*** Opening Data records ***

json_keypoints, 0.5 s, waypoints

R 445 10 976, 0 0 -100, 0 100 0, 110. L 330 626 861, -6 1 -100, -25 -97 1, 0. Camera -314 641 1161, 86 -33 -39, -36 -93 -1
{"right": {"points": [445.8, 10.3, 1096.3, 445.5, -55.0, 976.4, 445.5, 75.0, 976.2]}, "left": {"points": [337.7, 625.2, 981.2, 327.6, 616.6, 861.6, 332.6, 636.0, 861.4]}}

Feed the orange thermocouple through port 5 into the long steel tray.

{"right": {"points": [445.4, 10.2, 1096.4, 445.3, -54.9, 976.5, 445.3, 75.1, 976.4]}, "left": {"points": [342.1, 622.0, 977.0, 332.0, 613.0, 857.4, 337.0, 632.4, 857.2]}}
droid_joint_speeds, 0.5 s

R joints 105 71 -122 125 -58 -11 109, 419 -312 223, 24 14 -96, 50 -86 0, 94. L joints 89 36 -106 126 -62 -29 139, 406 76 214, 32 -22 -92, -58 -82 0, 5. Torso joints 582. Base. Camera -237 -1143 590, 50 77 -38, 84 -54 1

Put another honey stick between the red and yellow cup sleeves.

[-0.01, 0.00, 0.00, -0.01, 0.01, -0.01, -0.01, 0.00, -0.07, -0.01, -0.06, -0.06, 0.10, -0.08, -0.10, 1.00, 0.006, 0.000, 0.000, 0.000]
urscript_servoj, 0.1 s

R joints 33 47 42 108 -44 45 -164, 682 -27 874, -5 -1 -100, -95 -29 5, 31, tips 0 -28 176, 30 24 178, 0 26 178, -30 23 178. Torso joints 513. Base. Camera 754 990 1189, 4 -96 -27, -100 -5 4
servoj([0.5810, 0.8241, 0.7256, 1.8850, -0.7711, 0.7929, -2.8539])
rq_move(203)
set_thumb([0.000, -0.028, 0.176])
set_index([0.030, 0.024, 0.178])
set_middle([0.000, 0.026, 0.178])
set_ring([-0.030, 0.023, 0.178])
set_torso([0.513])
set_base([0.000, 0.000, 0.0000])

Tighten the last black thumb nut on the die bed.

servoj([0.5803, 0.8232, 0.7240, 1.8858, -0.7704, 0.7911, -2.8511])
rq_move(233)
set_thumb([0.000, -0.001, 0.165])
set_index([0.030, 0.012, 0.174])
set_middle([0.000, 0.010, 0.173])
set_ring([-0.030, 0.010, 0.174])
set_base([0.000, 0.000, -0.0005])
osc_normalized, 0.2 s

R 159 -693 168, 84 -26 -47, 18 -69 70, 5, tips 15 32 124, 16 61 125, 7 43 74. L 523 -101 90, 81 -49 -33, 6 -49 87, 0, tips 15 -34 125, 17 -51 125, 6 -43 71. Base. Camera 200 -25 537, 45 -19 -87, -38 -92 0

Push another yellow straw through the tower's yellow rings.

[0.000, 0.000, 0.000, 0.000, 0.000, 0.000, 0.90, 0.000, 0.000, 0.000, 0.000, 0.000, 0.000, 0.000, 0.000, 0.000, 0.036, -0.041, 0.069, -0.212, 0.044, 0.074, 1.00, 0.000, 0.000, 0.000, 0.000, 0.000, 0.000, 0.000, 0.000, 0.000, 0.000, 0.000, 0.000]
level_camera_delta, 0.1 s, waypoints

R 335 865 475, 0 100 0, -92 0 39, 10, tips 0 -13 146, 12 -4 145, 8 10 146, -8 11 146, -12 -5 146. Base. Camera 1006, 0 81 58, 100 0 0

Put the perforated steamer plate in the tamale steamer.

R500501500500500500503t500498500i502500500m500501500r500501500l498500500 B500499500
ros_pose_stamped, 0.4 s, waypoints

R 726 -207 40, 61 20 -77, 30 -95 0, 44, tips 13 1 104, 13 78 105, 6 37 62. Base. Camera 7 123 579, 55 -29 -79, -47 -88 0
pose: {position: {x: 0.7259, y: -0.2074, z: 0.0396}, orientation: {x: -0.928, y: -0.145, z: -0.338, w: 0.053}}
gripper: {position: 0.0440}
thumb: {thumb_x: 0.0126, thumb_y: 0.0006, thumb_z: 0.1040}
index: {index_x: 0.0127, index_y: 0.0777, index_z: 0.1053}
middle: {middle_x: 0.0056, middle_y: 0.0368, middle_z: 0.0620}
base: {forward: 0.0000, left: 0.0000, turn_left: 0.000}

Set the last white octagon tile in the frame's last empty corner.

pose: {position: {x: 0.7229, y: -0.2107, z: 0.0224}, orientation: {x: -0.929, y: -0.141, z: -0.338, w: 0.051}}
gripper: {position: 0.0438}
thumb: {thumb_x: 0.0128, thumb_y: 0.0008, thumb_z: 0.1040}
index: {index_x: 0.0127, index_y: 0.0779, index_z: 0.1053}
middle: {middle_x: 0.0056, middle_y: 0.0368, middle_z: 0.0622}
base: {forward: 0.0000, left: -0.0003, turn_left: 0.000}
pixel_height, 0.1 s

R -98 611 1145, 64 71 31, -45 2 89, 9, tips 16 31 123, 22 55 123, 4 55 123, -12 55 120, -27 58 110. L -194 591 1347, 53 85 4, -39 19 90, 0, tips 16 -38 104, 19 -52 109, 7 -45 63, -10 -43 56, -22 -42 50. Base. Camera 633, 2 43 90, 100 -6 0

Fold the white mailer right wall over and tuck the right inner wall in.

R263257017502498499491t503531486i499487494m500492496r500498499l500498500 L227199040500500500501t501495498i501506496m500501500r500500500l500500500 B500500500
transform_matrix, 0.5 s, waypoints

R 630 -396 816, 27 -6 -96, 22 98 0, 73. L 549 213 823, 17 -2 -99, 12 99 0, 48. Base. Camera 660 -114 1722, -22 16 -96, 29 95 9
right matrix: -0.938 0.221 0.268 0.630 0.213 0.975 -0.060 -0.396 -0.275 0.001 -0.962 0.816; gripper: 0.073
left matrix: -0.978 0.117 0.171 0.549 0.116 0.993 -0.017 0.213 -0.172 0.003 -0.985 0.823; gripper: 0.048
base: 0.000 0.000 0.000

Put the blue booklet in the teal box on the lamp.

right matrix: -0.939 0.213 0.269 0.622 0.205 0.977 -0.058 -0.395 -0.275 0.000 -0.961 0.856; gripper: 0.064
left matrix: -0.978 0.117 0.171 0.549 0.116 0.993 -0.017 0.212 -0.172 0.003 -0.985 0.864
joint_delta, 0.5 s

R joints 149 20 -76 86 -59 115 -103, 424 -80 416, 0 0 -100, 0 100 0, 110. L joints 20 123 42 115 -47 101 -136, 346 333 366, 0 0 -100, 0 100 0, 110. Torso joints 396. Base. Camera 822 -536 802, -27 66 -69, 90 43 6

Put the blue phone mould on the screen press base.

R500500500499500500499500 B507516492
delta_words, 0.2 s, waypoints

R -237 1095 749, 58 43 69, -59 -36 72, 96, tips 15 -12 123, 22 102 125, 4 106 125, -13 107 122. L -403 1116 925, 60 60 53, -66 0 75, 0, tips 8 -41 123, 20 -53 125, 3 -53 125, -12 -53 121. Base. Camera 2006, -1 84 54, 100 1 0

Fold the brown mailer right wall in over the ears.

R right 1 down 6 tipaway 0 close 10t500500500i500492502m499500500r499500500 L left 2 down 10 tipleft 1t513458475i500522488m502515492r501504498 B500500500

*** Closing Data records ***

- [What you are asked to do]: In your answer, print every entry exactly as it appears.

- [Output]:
json_keypoints, 0.5 s, waypoints

R 445 10 976, 0 0 -100, 0 100 0, 110. L 330 626 861, -6 1 -100, -25 -97 1, 0. Camera -314 641 1161, 86 -33 -39, -36 -93 -1
{"right": {"points": [445.8, 10.3, 1096.3, 445.5, -55.0, 976.4, 445.5, 75.0, 976.2]}, "left": {"points": [337.7, 625.2, 981.2, 327.6, 616.6, 861.6, 332.6, 636.0, 861.4]}}

Feed the orange thermocouple through port 5 into the long steel tray.

{"right": {"points": [445.4, 10.2, 1096.4, 445.3, -54.9, 976.5, 445.3, 75.1, 976.4]}, "left": {"points": [342.1, 622.0, 977.0, 332.0, 613.0, 857.4, 337.0, 632.4, 857.2]}}
droid_joint_speeds, 0.5 s

R joints 105 71 -122 125 -58 -11 109, 419 -312 223, 24 14 -96, 50 -86 0, 94. L joints 89 36 -106 126 -62 -29 139, 406 76 214, 32 -22 -92, -58 -82 0, 5. Torso joints 582. Base. Camera -237 -1143 590, 50 77 -38, 84 -54 1

Put another honey stick between the red and yellow cup sleeves.

[-0.01, 0.00, 0.00, -0.01, 0.01, -0.01, -0.01, 0.00, -0.07, -0.01, -0.06, -0.06, 0.10, -0.08, -0.10, 1.00, 0.006, 0.000, 0.000, 0.000]
urscript_servoj, 0.1 s

R joints 33 47 42 108 -44 45 -164, 682 -27 874, -5 -1 -100, -95 -29 5, 31, tips 0 -28 176, 30 24 178, 0 26 178, -30 23 178. Torso joints 513. Base. Camera 754 990 1189, 4 -96 -27, -100 -5 4
servoj([0.5810, 0.8241, 0.7256, 1.8850, -0.7711, 0.7929, -2.8539])
rq_move(203)
set_thumb([0.000, -0.028, 0.176])
set_index([0.030, 0.024, 0.178])
set_middle([0.000, 0.026, 0.178])
set_ring([-0.030, 0.023, 0.178])
set_torso([0.513])
set_base([0.000, 0.000, 0.0000])

Tighten the last black thumb nut on the die bed.

servoj([0.5803, 0.8232, 0.7240, 1.8858, -0.7704, 0.7911, -2.8511])
rq_move(233)
set_thumb([0.000, -0.001, 0.165])
set_index([0.030, 0.012, 0.174])
set_middle([0.000, 0.010, 0.173])
set_ring([-0.030, 0.010, 0.174])
set_base([0.000, 0.000, -0.0005])
osc_normalized, 0.2 s

R 159 -693 168, 84 -26 -47, 18 -69 70, 5, tips 15 32 124, 16 61 125, 7 43 74. L 523 -101 90, 81 -49 -33, 6 -49 87, 0, tips 15 -34 125, 17 -51 125, 6 -43 71. Base. Camera 200 -25 537, 45 -19 -87, -38 -92 0

Push another yellow straw through the tower's yellow rings.

[0.000, 0.000, 0.000, 0.000, 0.000, 0.000, 0.90, 0.000, 0.000, 0.000, 0.000, 0.000, 0.000, 0.000, 0.000, 0.000, 0.036, -0.041, 0.069, -0.212, 0.044, 0.074, 1.00, 0.000, 0.000, 0.000, 0.000, 0.000, 0.000, 0.000, 0.000, 0.000, 0.000, 0.000, 0.000]
level_camera_delta, 0.1 s, waypoints

R 335 865 475, 0 100 0, -92 0 39, 10, tips 0 -13 146, 12 -4 145, 8 10 146, -8 11 146, -12 -5 146. Base. Camera 1006, 0 81 58, 100 0 0

Put the perforated steamer plate in the tamale steamer.

R500501500500500500503t500498500i502500500m500501500r500501500l498500500 B500499500
ros_pose_stamped, 0.4 s, waypoints

R 726 -207 40, 61 20 -77, 30 -95 0, 44, tips 13 1 104, 13 78 105, 6 37 62. Base. Camera 7 123 579, 55 -29 -79, -47 -88 0
pose: {position: {x: 0.7259, y: -0.2074, z: 0.0396}, orientation: {x: -0.928, y: -0.145, z: -0.338, w: 0.053}}
gripper: {position: 0.0440}
thumb: {thumb_x: 0.0126, thumb_y: 0.0006, thumb_z: 0.1040}
index: {index_x: 0.0127, index_y: 0.0777, index_z: 0.1053}
middle: {middle_x: 0.0056, middle_y: 0.0368, middle_z: 0.0620}
base: {forward: 0.0000, left: 0.0000, turn_left: 0.000}

Set the last white octagon tile in the frame's last empty corner.

pose: {position: {x: 0.7229, y: -0.2107, z: 0.0224}, orientation: {x: -0.929, y: -0.141, z: -0.338, w: 0.051}}
gripper: {position: 0.0438}
thumb: {thumb_x: 0.0128, thumb_y: 0.0008, thumb_z: 0.1040}
index: {index_x: 0.0127, index_y: 0.0779, index_z: 0.1053}
middle: {middle_x: 0.0056, middle_y: 0.0368, middle_z: 0.0622}
base: {forward: 0.0000, left: -0.0003, turn_left: 0.000}
pixel_height, 0.1 s

R -98 611 1145, 64 71 31, -45 2 89, 9, tips 16 31 123, 22 55 123, 4 55 123, -12 55 120, -27 58 110. L -194 591 1347, 53 85 4, -39 19 90, 0, tips 16 -38 104, 19 -52 109, 7 -45 63, -10 -43 56, -22 -42 50. Base. Camera 633, 2 43 90, 100 -6 0

Fold the white mailer right wall over and tuck the right inner wall in.

R263257017502498499491t503531486i499487494m500492496r500498499l500498500 L227199040500500500501t501495498i501506496m500501500r500500500l500500500 B500500500
transform_matrix, 0.5 s, waypoints

R 630 -396 816, 27 -6 -96, 22 98 0, 73. L 549 213 823, 17 -2 -99, 12 99 0, 48. Base. Camera 660 -114 1722, -22 16 -96, 29 95 9
right matrix: -0.938 0.221 0.268 0.630 0.213 0.975 -0.060 -0.396 -0.275 0.001 -0.962 0.816; gripper: 0.073
left matrix: -0.978 0.117 0.171 0.549 0.116 0.993 -0.017 0.213 -0.172 0.003 -0.985 0.823; gripper: 0.048
base: 0.000 0.000 0.000

Put the blue booklet in the teal box on the lamp.

right matrix: -0.939 0.213 0.269 0.622 0.205 0.977 -0.058 -0.395 -0.275 0.000 -0.961 0.856; gripper: 0.064
left matrix: -0.978 0.117 0.171 0.549 0.116 0.993 -0.017 0.212 -0.172 0.003 -0.985 0.864
joint_delta, 0.5 s

R joints 149 20 -76 86 -59 115 -103, 424 -80 416, 0 0 -100, 0 100 0, 110. L joints 20 123 42 115 -47 101 -136, 346 333 366, 0 0 -100, 0 100 0, 110. Torso joints 396. Base. Camera 822 -536 802, -27 66 -69, 90 43 6

Put the blue phone mould on the screen press base.

R500500500499500500499500 B507516492
delta_words, 0.2 s, waypoints

R -237 1095 749, 58 43 69, -59 -36 72, 96, tips 15 -12 123, 22 102 125, 4 106 125, -13 107 122. L -403 1116 925, 60 60 53, -66 0 75, 0, tips 8 -41 123, 20 -53 125, 3 -53 125, -12 -53 121. Base. Camera 2006, -1 84 54, 100 1 0

Fold the brown mailer right wall in over the ears.

R right 1 down 6 tipaway 0 close 10t500500500i500492502m499500500r499500500 L left 2 down 10 tipleft 1t513458475i500522488m502515492r501504498 B500500500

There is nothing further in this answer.